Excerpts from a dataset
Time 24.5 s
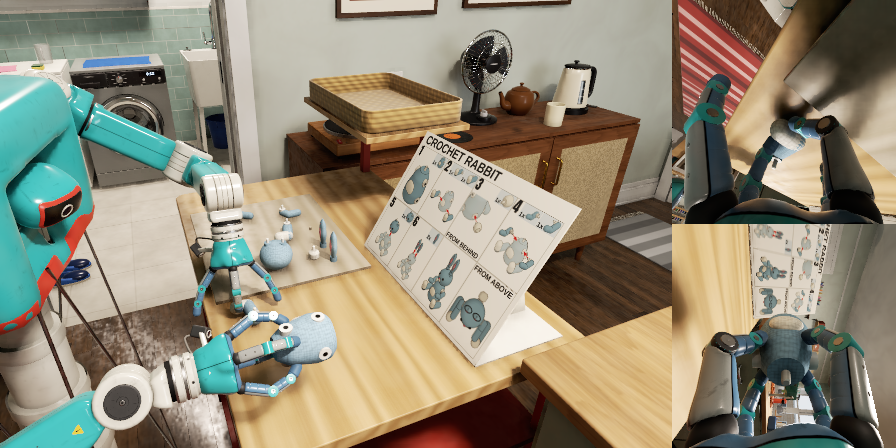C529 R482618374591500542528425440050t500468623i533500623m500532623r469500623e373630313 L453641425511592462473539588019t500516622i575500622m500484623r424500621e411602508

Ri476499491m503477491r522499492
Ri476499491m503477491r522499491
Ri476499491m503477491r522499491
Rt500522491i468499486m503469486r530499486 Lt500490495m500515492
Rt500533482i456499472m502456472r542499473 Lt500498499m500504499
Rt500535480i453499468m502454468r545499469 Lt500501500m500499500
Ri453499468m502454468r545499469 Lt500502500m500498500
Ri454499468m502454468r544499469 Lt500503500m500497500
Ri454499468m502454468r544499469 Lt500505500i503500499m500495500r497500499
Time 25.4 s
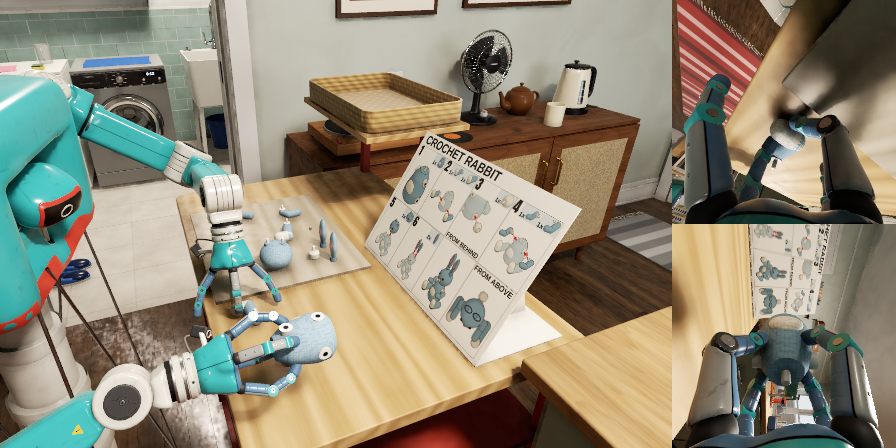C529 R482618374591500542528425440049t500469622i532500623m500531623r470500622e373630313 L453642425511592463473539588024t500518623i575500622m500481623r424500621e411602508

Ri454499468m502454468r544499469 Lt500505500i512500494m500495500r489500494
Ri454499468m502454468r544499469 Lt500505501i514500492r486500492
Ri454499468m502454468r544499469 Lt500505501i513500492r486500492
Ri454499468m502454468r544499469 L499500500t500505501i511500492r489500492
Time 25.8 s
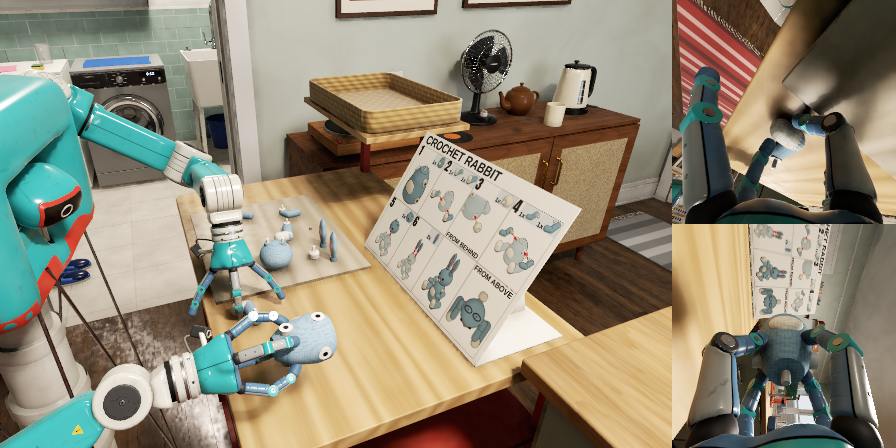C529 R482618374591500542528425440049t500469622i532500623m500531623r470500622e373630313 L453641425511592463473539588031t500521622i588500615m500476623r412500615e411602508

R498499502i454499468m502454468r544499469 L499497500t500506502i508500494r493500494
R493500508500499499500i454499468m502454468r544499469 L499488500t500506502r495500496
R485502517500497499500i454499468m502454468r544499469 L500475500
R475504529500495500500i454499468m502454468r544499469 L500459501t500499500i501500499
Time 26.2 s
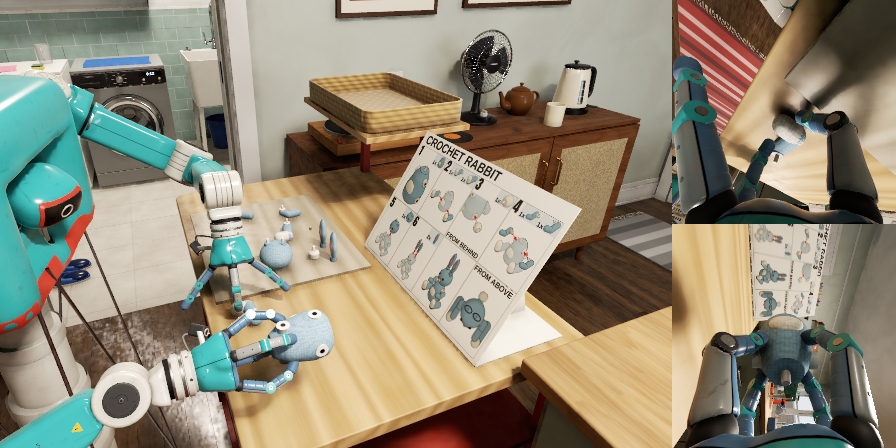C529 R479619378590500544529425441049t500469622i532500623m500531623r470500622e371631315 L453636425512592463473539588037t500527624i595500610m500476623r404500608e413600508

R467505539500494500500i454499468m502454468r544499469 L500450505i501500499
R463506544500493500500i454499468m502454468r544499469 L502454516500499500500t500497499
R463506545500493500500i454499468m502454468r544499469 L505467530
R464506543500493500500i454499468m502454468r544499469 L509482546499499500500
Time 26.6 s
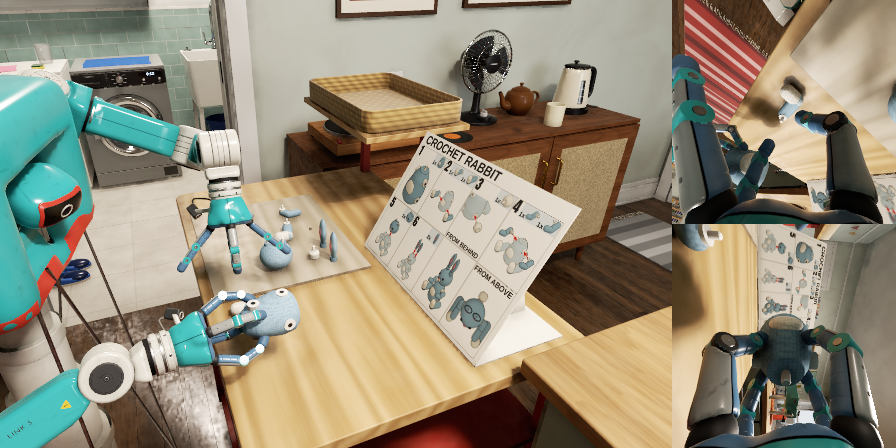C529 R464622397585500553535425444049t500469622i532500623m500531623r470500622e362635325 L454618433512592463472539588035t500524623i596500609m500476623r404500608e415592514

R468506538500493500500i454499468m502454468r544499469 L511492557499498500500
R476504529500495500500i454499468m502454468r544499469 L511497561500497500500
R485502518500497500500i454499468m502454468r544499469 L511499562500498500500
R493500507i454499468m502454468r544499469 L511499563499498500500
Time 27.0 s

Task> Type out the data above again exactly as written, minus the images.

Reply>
Time 24.5 s
C529 R482618374591500542528425440050t500468623i533500623m500532623r469500623e373630313 L453641425511592462473539588019t500516622i575500622m500484623r424500621e411602508

Ri476499491m503477491r522499492
Ri476499491m503477491r522499491
Ri476499491m503477491r522499491
Rt500522491i468499486m503469486r530499486 Lt500490495m500515492
Rt500533482i456499472m502456472r542499473 Lt500498499m500504499
Rt500535480i453499468m502454468r545499469 Lt500501500m500499500
Ri453499468m502454468r545499469 Lt500502500m500498500
Ri454499468m502454468r544499469 Lt500503500m500497500
Ri454499468m502454468r544499469 Lt500505500i503500499m500495500r497500499
Time 25.4 s
C529 R482618374591500542528425440049t500469622i532500623m500531623r470500622e373630313 L453642425511592463473539588024t500518623i575500622m500481623r424500621e411602508

Ri454499468m502454468r544499469 Lt500505500i512500494m500495500r489500494
Ri454499468m502454468r544499469 Lt500505501i514500492r486500492
Ri454499468m502454468r544499469 Lt500505501i513500492r486500492
Ri454499468m502454468r544499469 L499500500t500505501i511500492r489500492
Time 25.8 s
C529 R482618374591500542528425440049t500469622i532500623m500531623r470500622e373630313 L453641425511592463473539588031t500521622i588500615m500476623r412500615e411602508

R498499502i454499468m502454468r544499469 L499497500t500506502i508500494r493500494
R493500508500499499500i454499468m502454468r544499469 L499488500t500506502r495500496
R485502517500497499500i454499468m502454468r544499469 L500475500
R475504529500495500500i454499468m502454468r544499469 L500459501t500499500i501500499
Time 26.2 s
C529 R479619378590500544529425441049t500469622i532500623m500531623r470500622e371631315 L453636425512592463473539588037t500527624i595500610m500476623r404500608e413600508

R467505539500494500500i454499468m502454468r544499469 L500450505i501500499
R463506544500493500500i454499468m502454468r544499469 L502454516500499500500t500497499
R463506545500493500500i454499468m502454468r544499469 L505467530
R464506543500493500500i454499468m502454468r544499469 L509482546499499500500
Time 26.6 s
C529 R464622397585500553535425444049t500469622i532500623m500531623r470500622e362635325 L454618433512592463472539588035t500524623i596500609m500476623r404500608e415592514

R468506538500493500500i454499468m502454468r544499469 L511492557499498500500
R476504529500495500500i454499468m502454468r544499469 L511497561500497500500
R485502518500497500500i454499468m502454468r544499469 L511499562500498500500
R493500507i454499468m502454468r544499469 L511499563499498500500
Time 27.0 s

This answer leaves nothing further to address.